Pierwsza w Lublinie specjalna ławeczka z przewijakiem dla niemowląt stanęła na skwerku przy ul. Betonowej niedaleko Krochmalnej w sąsiedztwie placu zabaw i plenerowej siłowni.
Mebel został zakupiony przez Urząd Miasta na życzenie Rady Dzielnicy Za Cukrownią, która przeznaczyła na ten cel część swojej „rezerwy celowej”. Wyjaśnijmy, że każda z rad dzielnic ma w tym roku do dyspozycji 150 tys. zł odłożone w kasie miasta i sama decyduje o przeznaczeniu tych pieniędzy.

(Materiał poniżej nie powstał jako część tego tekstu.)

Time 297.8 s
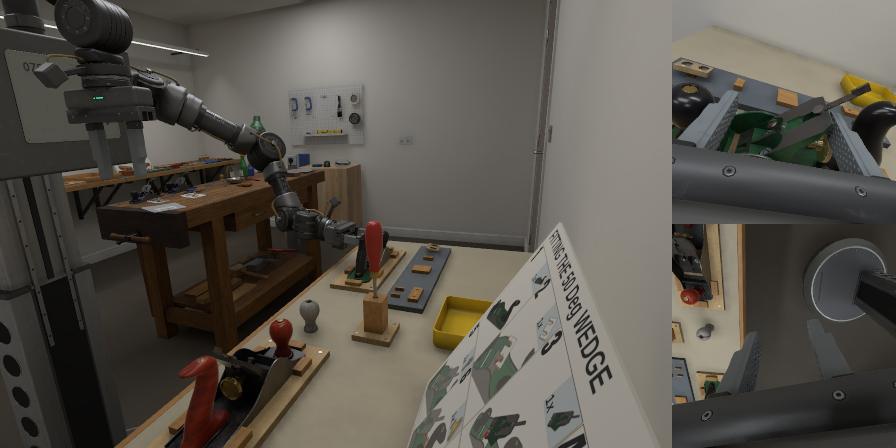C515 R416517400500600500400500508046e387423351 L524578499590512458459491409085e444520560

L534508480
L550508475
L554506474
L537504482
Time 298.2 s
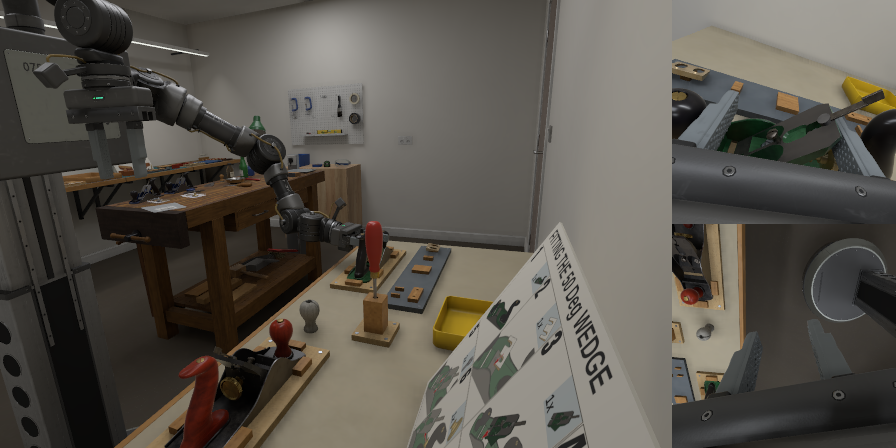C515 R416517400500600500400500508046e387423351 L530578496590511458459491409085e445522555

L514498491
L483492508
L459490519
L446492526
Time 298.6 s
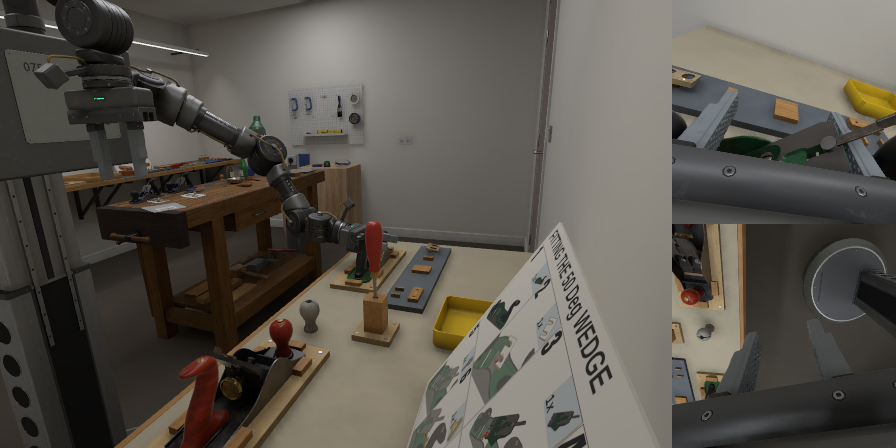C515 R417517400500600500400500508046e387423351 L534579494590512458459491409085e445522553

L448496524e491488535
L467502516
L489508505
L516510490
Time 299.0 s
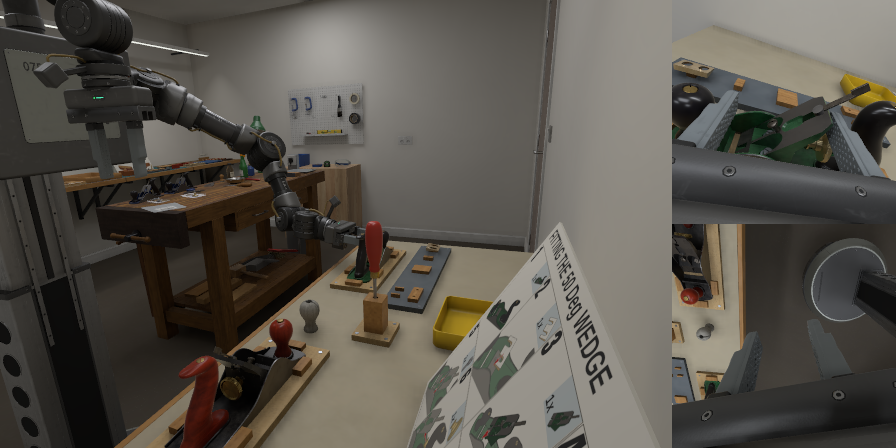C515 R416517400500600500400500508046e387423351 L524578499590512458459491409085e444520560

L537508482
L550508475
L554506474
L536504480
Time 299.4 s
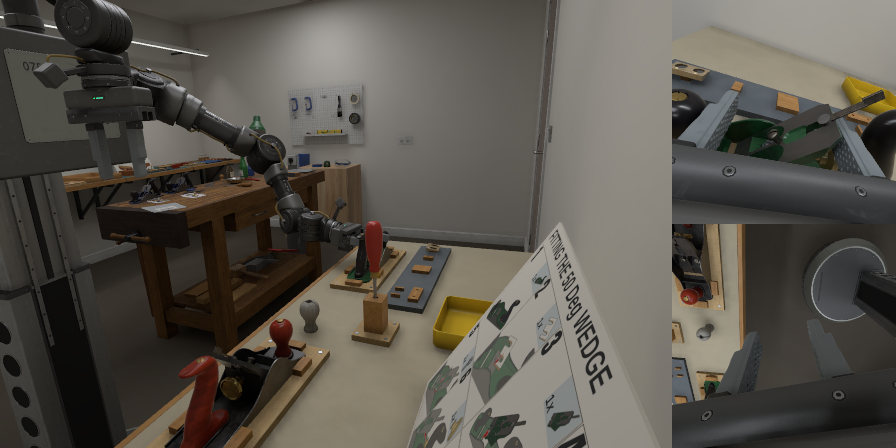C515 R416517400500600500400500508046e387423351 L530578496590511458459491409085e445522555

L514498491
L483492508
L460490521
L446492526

– Ławka razem z montażem kosztowała 4,5 tys. zł – mówi Lidia Kasprzak-Chachaj, przewodnicząca Zarządu Dzielnicy Za Cukrownią, która ma nadzieję, że takich mebli będzie w Lublinie więcej. – Zgłosiłam taki projekt do budżetu obywatelskiego. Chcę, żeby w przyszłym roku ławka z przewijakiem stanęła w każdej z 27 dzielnic. U nas chcemy ją mieć jeszcze w parku Ludowym, każda dzielnica sama wskazywałaby miejsce na swoim terenie.
Według Lidii Kasprzak-Chachaj w Lublinie brakuje takich miejsc. Jej zdaniem przewijaki w galeriach handlowych nie wystarczą. – Pomysł z ławeczkami do karmienia i przewijania dzieci narodził się kilka lat temu w Chorwacji wyjaśnia przewodnicząca i podkreśla, że już w zeszłym roku kilka polskich miast podchwyciły ten pomysł ku uciesze rodziców.